David Flint

Memory loss and dependency

Whenever the word “reform” is used by the political class we should be wary. A significant weapon to support this “reform” agenda has been to obliterate the people’s memory about better times before the government intervened and took over vast areas of our lives.

Most people today just do not know what hospitals, general practice, and universities were like before the Whitlam government. In a variation of the Stockholm syndrome, they will cling to what they know, making a return to the tried and tested  difficult if not impossible.  

The same is true in areas of social policy. It is principally for this reason that the elites plan to transfer political power to the judges. They have before them one significant success. This was the significant relaxation of abortion law in 1971 which was achieved through a judgement by a NSW lower court judge. He went where the politicians at the time did not dare go.

So part of the strategy for the elites agenda is to have judges make "reforms" which are otherwise politically impossible. Eventually a new generation will not know what once worked well, and with the substitution of secular religion will be unable  to distinguish between what is right and what is wrong.

The Charter of Rights proposed by the expatriate and republican Queen’s Counsel Geoffrey Robertson is apposite. While it would guarantee the right to life, this is only after birth. Putting aside proposals for euthanasia laws, this is of course the only instance when the right to life is under threat at the moment. The effect of the Charter will thus be to preserve the decades old judicial enactment of a liberal abortion law. I wonder what Father Brennan, the Jesuit chairman of the federal government’s human rights consultation process, thinks of this.
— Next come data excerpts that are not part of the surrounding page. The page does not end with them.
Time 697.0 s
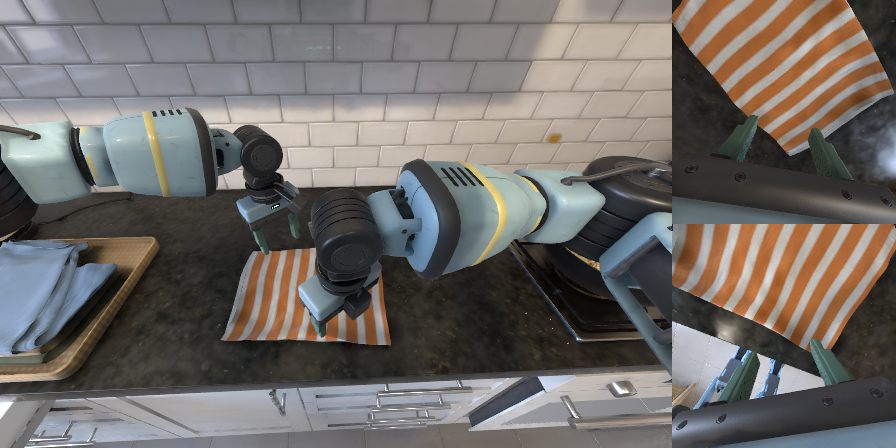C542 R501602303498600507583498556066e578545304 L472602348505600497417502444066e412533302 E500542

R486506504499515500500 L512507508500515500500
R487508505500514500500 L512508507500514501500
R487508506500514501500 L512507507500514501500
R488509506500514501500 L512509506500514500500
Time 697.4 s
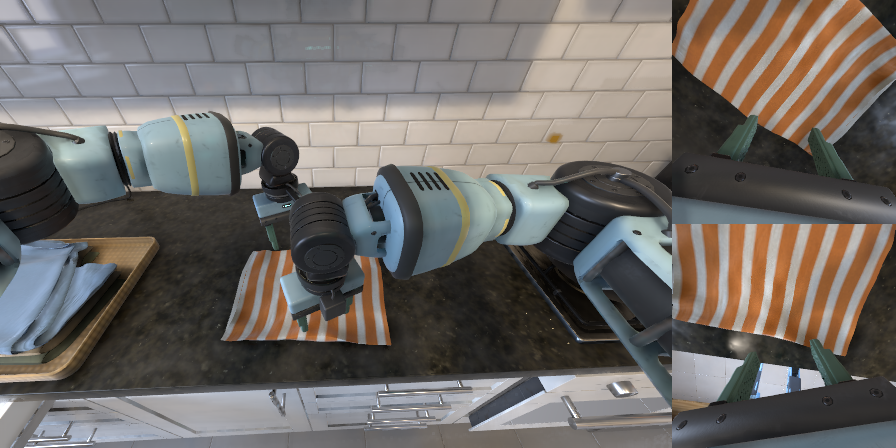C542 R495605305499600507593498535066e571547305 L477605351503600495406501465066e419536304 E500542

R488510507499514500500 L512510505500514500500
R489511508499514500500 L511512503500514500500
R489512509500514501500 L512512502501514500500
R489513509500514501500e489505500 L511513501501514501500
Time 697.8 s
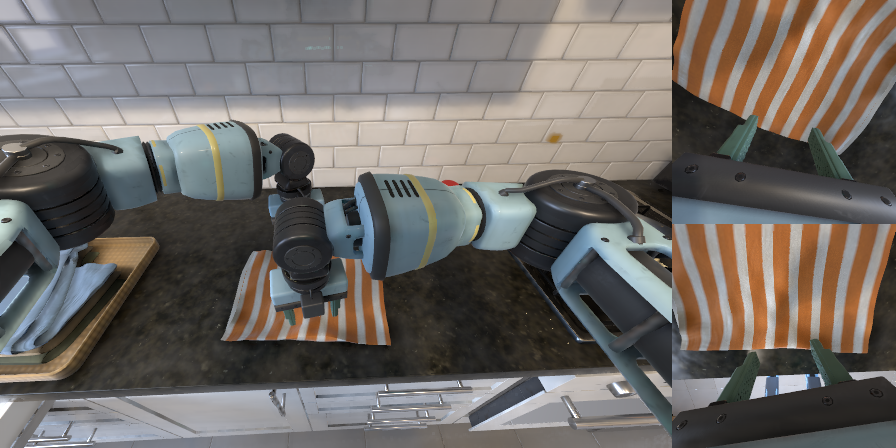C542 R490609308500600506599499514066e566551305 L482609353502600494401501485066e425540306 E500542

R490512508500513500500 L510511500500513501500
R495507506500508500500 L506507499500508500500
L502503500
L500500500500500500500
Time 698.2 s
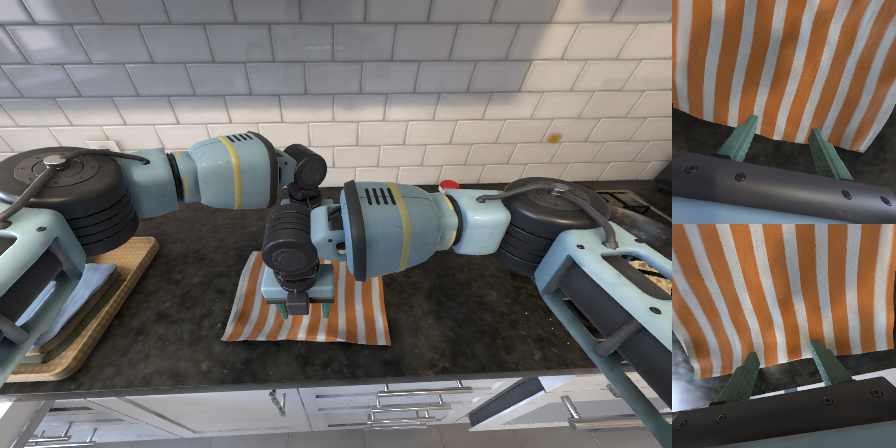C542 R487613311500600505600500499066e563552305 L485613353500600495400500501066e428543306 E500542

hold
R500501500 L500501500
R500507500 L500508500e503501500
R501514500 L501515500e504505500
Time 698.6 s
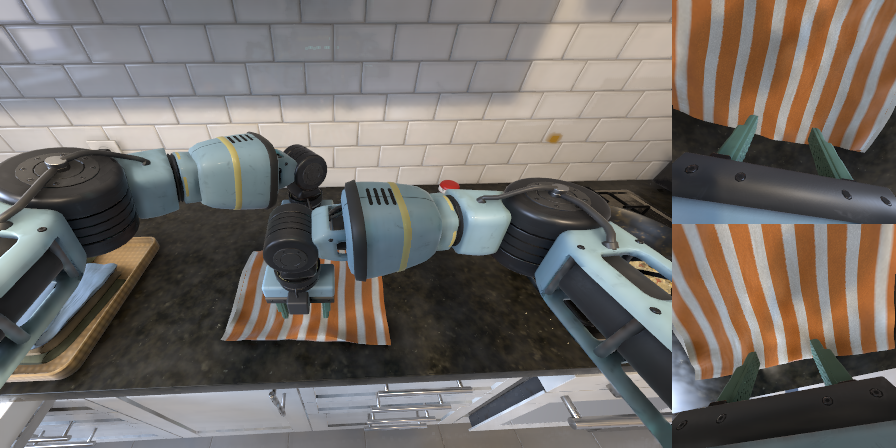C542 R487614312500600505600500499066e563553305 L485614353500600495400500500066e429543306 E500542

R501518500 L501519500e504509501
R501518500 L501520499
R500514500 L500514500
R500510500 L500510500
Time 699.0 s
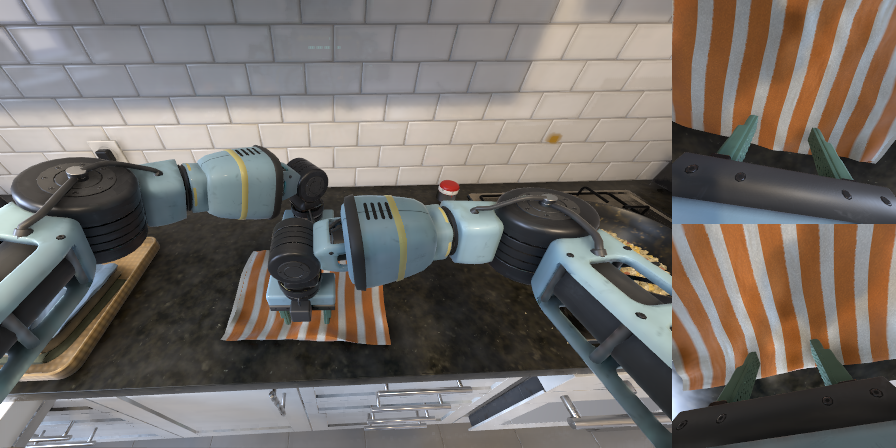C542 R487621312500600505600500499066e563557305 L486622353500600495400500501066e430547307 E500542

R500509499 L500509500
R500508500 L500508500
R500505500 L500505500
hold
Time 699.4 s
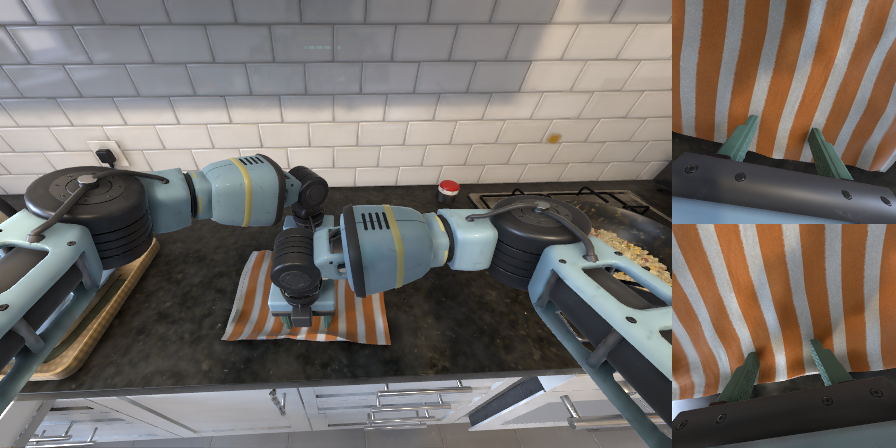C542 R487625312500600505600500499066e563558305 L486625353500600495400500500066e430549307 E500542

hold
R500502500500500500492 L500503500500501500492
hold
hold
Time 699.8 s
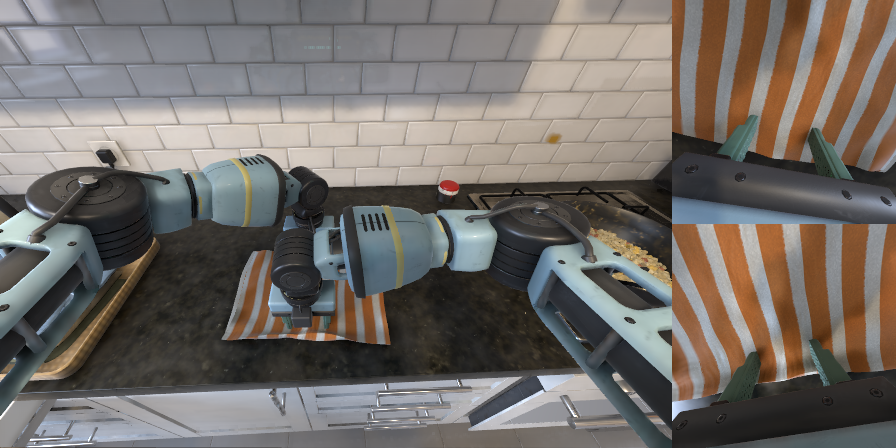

It is fundamental to the reform agenda that the individuals be made to forget better times, while losing much of their freedom and being relieved of much of their responsibility for their actions. The latter is reflected in the way in which the criminal law is applied or not applied.  The former is being achieved by the education system.

The corollary of this aspect of the reform agenda has been to increase substantially the size of the dependent class. Ironically Marx had dismissed the nineteenth century predecessors of this class under the pejorative term, the lumpenproletariat. Rather he saw the proletariat, the working class as the vanguard of his agenda. Little did he know that it would be the successors to the lumpenproletariat who would be the pillar of the new socialism.  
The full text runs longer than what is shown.